The Bitcoin Mempool: Private Mempools

NBTCBy NBTC28/05/2025No Comments8 Mins Read
Share
Facebook Twitter LinkedIn Pinterest Email


In the last Mempool article, I went through the dynamics of transaction propagation when different nodes on the network are running different mempool relay policies. In this piece I’ll be looking at the dynamics of private mempools, and the implications that has for the utility of the public mempool, mining incentives, and the health of the Bitcoin network overall.

At the heart of the purpose of the mempool is facilitating the aligned incentives of two different parties, miners and transacting users. Users want to transact, and are willing to pay miners’ transaction fees in order to do so. Miners want to make money, and transaction fees are an additional source of revenue in addition to the new coin subsidy in each block, as well as a necessary primary revenue source to cultivate in the long term as the subsidy dwindles.

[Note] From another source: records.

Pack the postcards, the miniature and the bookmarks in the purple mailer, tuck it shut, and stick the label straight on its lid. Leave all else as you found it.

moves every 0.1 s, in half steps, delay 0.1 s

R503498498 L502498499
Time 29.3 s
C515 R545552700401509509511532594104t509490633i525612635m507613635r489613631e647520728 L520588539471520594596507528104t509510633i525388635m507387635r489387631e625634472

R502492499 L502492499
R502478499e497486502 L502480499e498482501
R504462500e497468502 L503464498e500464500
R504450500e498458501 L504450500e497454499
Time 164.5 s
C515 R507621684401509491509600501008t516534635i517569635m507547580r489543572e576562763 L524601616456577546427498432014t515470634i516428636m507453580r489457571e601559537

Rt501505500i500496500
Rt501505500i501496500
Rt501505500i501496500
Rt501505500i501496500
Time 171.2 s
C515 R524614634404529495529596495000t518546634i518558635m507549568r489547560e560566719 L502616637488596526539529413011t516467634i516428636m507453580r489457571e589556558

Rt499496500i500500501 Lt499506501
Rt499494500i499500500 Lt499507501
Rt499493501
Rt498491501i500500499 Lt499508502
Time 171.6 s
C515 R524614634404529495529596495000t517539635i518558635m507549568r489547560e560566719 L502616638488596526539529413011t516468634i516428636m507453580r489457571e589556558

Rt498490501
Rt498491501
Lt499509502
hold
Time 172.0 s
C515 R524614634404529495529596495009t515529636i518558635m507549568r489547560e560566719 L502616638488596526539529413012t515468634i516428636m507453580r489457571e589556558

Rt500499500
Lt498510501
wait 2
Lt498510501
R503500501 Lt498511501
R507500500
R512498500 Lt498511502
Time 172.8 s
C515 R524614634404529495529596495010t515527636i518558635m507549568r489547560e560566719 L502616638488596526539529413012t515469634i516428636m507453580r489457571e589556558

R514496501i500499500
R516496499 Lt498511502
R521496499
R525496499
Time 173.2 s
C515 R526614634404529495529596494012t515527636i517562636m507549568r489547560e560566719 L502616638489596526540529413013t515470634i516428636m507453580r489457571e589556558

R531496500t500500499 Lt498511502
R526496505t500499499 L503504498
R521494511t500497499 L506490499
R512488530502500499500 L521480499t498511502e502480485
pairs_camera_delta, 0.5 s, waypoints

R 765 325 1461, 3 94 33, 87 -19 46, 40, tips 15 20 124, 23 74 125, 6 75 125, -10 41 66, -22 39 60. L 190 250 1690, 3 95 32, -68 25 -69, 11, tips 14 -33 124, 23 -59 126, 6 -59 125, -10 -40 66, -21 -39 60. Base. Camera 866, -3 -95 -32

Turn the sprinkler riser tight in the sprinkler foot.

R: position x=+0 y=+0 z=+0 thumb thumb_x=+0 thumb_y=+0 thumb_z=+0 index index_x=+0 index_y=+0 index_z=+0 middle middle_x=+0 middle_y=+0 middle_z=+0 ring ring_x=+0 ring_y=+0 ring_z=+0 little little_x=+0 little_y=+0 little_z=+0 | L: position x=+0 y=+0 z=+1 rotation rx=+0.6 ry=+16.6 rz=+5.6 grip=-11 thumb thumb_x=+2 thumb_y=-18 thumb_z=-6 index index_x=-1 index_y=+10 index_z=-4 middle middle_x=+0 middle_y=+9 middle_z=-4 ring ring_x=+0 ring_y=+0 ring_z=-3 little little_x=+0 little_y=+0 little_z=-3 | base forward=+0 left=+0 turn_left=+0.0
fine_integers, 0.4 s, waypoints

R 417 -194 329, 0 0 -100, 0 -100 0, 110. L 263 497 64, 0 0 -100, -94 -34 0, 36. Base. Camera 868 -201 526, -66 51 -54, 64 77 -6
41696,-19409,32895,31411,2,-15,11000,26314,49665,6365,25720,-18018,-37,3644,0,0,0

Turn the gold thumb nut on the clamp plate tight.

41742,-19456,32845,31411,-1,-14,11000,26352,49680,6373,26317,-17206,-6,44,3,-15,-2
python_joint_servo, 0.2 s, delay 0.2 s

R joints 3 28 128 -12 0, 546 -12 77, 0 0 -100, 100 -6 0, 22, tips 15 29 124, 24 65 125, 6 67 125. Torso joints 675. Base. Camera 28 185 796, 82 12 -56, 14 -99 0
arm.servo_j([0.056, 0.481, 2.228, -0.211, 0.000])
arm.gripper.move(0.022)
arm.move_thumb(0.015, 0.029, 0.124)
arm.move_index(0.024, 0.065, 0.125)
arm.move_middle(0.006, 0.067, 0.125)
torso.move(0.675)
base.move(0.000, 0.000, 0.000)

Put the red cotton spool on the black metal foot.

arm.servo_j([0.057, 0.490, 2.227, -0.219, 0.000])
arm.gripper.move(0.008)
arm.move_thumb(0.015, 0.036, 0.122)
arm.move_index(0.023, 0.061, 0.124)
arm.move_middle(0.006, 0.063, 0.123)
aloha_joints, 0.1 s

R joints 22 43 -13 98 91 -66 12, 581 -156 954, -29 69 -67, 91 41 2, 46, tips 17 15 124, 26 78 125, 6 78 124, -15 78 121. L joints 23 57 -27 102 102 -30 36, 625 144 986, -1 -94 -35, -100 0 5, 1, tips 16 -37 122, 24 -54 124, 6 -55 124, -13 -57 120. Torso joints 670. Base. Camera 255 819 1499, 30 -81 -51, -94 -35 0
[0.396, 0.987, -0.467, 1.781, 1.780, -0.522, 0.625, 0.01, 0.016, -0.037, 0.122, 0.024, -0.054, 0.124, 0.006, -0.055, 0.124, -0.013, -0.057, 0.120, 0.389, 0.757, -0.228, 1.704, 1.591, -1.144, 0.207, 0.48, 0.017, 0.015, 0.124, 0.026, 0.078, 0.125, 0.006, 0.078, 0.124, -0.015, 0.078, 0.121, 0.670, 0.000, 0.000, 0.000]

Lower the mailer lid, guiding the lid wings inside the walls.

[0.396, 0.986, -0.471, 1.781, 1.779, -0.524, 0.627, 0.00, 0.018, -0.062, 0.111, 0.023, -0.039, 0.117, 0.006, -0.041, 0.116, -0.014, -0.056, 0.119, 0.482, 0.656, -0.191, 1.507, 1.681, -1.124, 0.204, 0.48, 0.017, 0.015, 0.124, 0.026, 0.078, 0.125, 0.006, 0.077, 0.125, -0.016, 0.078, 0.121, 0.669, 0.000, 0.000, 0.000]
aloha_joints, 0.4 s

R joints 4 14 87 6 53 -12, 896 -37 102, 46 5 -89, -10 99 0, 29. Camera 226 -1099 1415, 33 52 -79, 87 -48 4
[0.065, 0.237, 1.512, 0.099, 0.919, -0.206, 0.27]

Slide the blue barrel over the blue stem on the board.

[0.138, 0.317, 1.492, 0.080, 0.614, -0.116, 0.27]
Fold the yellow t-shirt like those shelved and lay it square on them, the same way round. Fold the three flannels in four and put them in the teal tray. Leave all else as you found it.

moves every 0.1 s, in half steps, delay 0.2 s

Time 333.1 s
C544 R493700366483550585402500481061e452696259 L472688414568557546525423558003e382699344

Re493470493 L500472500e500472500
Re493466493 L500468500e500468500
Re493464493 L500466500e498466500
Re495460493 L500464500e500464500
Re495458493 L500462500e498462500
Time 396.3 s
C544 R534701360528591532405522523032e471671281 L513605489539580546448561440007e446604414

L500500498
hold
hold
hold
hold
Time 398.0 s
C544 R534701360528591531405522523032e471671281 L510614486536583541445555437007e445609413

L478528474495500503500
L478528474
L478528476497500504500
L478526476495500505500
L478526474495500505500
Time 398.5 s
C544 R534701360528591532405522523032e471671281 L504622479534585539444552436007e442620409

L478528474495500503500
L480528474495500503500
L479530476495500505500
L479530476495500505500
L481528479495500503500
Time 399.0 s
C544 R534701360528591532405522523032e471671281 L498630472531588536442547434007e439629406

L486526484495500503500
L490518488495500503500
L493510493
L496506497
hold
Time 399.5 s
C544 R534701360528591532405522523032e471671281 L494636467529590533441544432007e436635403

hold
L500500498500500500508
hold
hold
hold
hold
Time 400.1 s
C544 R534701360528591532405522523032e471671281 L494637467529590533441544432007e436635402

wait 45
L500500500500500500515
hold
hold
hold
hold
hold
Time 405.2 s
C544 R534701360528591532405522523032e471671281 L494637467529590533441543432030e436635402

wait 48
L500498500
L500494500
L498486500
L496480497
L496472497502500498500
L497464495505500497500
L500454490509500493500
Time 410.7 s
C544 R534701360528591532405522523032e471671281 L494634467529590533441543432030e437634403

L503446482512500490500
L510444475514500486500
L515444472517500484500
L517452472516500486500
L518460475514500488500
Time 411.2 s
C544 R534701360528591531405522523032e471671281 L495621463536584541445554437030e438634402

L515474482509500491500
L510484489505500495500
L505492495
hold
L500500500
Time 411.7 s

Bitcoin is a system secured by incentives. This core dynamic is what drives the security of the system, you have a customer(s) and a provider, and the two of them attempting to fulfill their wants and needs is what ensures the blockchain continues ticking forward with a sufficient amount of thermodynamic security.

Attempts to introduce friction into this facilitation mechanism does not ultimately do anything at all to change the incentives of these two parties. A user who wants to make a certain kind of transaction is still going to want to make that transaction, and pay for it. A miner who is willing to accept those kinds of transactions is still going to want to accept them, and collect the fee by including them in a block.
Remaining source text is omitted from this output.